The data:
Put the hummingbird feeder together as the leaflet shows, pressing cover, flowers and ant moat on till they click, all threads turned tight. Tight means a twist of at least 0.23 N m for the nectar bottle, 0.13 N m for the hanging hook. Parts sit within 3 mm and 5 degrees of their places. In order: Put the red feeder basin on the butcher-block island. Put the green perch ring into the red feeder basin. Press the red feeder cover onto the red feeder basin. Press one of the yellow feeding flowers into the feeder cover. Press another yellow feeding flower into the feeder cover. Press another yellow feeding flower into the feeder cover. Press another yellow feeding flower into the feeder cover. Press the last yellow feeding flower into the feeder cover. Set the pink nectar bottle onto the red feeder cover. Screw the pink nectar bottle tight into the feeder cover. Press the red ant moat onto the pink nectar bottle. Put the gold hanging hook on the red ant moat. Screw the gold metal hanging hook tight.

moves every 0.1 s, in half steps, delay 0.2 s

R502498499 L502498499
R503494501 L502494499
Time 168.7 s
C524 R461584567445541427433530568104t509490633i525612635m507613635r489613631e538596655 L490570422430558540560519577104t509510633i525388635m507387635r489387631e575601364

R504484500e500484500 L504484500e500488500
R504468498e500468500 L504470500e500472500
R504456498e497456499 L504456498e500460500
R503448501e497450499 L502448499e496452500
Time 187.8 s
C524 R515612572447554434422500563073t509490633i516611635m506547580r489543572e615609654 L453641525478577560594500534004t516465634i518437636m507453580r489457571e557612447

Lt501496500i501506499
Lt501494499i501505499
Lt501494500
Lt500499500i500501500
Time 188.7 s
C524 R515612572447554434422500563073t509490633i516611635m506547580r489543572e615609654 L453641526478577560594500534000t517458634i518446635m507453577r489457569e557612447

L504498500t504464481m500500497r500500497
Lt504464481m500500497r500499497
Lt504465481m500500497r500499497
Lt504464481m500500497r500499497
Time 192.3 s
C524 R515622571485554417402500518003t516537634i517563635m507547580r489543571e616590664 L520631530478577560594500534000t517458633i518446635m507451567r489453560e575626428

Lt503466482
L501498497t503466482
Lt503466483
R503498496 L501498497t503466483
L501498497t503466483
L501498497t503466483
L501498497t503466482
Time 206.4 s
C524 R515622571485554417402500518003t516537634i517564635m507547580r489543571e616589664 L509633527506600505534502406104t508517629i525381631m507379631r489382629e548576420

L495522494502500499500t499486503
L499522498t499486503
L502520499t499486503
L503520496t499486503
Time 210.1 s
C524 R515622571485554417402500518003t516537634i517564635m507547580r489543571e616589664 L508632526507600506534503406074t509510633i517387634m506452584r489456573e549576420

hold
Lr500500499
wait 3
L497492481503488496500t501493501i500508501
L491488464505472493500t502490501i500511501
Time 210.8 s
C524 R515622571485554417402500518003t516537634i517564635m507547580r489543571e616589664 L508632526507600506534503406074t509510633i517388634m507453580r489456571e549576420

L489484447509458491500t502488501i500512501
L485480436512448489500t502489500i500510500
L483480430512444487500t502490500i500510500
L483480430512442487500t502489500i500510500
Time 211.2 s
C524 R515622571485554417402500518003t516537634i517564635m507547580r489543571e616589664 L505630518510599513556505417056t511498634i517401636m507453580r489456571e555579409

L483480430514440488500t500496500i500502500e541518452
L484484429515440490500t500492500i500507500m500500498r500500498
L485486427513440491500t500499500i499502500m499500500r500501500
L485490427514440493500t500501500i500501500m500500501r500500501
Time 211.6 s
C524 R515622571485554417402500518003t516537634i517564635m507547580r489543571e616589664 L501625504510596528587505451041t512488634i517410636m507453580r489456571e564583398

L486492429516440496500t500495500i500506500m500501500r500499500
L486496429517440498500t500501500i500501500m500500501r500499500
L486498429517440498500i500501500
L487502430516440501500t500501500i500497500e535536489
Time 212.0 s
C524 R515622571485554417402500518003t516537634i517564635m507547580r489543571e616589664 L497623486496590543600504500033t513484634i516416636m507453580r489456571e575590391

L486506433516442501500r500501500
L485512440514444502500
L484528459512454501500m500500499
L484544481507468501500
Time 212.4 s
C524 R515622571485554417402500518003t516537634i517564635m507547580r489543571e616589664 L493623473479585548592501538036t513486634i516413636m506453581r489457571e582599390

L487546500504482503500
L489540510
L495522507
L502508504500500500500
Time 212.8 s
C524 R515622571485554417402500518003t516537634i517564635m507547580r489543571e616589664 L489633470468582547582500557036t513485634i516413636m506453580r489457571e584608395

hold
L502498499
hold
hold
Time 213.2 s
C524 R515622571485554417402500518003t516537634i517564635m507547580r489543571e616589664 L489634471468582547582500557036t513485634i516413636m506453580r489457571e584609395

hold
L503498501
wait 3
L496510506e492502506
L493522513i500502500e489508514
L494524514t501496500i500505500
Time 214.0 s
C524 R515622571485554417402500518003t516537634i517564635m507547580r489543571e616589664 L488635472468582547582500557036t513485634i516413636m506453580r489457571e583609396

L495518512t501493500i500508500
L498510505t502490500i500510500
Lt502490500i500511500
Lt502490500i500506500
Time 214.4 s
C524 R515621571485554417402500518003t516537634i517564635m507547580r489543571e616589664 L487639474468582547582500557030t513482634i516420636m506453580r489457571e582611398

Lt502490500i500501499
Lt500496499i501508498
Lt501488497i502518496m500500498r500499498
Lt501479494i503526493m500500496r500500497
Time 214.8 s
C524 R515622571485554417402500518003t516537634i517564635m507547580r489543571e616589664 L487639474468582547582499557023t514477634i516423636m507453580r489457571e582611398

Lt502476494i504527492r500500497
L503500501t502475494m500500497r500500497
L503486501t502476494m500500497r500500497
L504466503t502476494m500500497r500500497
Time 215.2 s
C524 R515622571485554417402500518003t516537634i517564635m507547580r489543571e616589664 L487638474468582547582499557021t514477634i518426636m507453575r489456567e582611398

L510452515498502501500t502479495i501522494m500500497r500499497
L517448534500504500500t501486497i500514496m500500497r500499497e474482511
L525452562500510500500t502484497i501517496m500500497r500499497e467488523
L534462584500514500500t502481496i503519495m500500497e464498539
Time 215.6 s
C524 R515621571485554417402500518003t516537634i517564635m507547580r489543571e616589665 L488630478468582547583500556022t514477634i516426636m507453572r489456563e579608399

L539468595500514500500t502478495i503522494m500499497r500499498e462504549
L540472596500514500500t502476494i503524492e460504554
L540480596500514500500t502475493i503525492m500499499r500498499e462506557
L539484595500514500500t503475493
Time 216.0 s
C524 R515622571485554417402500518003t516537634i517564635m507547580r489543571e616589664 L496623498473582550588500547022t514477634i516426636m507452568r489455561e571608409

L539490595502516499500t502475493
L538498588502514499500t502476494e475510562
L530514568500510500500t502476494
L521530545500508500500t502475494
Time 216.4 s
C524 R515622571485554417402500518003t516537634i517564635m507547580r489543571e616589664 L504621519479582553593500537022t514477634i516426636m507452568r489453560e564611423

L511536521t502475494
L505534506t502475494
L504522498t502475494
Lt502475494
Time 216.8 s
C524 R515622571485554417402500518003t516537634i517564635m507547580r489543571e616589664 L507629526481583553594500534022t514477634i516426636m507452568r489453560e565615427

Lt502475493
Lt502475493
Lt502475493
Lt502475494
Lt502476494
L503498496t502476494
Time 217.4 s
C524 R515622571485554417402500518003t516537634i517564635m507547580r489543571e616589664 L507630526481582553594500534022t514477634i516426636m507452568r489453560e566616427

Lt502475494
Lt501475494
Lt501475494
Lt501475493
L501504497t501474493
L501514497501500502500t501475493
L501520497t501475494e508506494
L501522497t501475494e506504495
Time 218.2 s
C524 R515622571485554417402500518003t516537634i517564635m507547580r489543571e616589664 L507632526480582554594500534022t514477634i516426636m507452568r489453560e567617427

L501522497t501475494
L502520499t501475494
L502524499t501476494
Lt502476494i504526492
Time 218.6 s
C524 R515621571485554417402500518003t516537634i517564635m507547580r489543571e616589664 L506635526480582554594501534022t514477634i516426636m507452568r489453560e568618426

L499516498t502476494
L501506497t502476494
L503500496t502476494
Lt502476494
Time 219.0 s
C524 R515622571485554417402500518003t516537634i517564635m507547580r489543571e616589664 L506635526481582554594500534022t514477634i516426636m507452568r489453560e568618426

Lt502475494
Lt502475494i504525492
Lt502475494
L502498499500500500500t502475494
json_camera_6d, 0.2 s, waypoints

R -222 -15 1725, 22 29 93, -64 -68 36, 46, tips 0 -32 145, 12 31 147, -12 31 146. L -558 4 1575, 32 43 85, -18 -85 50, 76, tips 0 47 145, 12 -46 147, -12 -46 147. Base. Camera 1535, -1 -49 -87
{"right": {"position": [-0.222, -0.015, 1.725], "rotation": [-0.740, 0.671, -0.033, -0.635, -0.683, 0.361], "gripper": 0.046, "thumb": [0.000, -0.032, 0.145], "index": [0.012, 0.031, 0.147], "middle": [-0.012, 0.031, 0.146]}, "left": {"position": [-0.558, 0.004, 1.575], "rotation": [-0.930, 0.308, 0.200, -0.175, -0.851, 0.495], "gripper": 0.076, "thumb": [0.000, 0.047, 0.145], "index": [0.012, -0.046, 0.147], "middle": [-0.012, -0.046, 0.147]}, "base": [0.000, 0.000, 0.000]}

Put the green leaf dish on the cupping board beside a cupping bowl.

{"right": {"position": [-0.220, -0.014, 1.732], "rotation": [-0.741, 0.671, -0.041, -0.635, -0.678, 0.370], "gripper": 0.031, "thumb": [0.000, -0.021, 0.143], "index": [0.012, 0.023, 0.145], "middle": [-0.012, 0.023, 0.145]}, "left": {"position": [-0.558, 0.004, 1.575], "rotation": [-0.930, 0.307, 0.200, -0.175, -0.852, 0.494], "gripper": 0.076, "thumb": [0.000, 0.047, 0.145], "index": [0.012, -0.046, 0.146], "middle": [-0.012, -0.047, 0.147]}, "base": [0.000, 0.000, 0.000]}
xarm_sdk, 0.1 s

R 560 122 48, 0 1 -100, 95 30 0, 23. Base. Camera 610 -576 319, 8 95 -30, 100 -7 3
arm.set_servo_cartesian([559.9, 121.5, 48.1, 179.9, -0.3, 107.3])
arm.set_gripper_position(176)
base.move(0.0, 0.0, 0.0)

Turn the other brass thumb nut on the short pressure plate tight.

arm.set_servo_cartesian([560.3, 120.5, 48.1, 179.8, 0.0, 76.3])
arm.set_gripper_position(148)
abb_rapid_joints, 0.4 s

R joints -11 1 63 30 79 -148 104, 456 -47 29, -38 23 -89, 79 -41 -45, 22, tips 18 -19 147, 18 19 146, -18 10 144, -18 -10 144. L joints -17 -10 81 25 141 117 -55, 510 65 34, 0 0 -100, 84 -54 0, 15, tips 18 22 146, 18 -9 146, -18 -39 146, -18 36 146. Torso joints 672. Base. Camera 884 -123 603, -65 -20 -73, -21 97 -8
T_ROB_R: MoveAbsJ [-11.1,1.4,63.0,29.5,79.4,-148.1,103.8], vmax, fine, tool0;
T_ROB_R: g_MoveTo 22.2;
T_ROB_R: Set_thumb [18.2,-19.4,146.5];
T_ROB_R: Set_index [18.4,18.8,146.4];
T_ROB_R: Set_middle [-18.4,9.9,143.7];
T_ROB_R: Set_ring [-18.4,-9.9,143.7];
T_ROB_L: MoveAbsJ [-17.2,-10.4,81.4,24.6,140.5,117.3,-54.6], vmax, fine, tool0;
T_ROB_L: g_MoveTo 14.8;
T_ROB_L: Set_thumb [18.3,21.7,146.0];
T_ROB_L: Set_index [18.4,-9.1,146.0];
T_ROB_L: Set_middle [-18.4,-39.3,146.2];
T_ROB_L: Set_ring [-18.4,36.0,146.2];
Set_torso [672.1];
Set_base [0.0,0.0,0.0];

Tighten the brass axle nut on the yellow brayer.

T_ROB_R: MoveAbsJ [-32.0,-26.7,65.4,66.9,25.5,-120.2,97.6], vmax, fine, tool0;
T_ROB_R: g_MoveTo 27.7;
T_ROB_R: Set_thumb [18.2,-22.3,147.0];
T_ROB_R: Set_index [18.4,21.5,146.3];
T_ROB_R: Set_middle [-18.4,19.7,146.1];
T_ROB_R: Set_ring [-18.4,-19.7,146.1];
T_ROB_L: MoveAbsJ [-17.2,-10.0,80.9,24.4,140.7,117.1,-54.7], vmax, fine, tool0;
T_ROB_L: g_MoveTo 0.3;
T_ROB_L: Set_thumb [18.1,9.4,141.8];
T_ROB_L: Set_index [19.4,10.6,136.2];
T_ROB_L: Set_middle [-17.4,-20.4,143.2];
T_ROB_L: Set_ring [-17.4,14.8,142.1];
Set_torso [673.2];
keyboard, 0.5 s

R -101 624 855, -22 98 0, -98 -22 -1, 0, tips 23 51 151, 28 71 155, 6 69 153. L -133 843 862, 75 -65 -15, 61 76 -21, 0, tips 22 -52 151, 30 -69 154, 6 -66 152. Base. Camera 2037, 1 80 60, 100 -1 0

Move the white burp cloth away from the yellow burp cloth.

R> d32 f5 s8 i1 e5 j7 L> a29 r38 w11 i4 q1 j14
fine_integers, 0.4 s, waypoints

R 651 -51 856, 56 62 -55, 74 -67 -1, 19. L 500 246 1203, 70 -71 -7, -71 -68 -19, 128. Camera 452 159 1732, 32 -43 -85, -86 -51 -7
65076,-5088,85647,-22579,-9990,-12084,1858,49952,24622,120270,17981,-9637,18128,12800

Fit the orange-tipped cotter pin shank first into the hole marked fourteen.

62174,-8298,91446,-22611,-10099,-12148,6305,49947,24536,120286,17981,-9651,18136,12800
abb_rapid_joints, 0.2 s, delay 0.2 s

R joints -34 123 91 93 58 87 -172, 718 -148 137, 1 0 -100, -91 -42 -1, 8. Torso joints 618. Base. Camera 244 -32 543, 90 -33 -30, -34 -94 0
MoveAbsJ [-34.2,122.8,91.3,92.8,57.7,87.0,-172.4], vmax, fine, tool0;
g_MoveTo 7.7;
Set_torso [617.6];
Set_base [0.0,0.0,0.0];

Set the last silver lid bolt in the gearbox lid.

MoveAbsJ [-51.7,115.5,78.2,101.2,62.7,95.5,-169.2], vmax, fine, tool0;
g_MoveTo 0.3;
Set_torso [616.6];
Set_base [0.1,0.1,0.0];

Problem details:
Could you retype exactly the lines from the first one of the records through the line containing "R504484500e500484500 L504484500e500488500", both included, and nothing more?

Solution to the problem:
Put the hummingbird feeder together as the leaflet shows, pressing cover, flowers and ant moat on till they click, all threads turned tight. Tight means a twist of at least 0.23 N m for the nectar bottle, 0.13 N m for the hanging hook. Parts sit within 3 mm and 5 degrees of their places. In order: Put the red feeder basin on the butcher-block island. Put the green perch ring into the red feeder basin. Press the red feeder cover onto the red feeder basin. Press one of the yellow feeding flowers into the feeder cover. Press another yellow feeding flower into the feeder cover. Press another yellow feeding flower into the feeder cover. Press another yellow feeding flower into the feeder cover. Press the last yellow feeding flower into the feeder cover. Set the pink nectar bottle onto the red feeder cover. Screw the pink nectar bottle tight into the feeder cover. Press the red ant moat onto the pink nectar bottle. Put the gold hanging hook on the red ant moat. Screw the gold metal hanging hook tight.

moves every 0.1 s, in half steps, delay 0.2 s

R502498499 L502498499
R503494501 L502494499
Time 168.7 s
C524 R461584567445541427433530568104t509490633i525612635m507613635r489613631e538596655 L490570422430558540560519577104t509510633i525388635m507387635r489387631e575601364

R504484500e500484500 L504484500e500488500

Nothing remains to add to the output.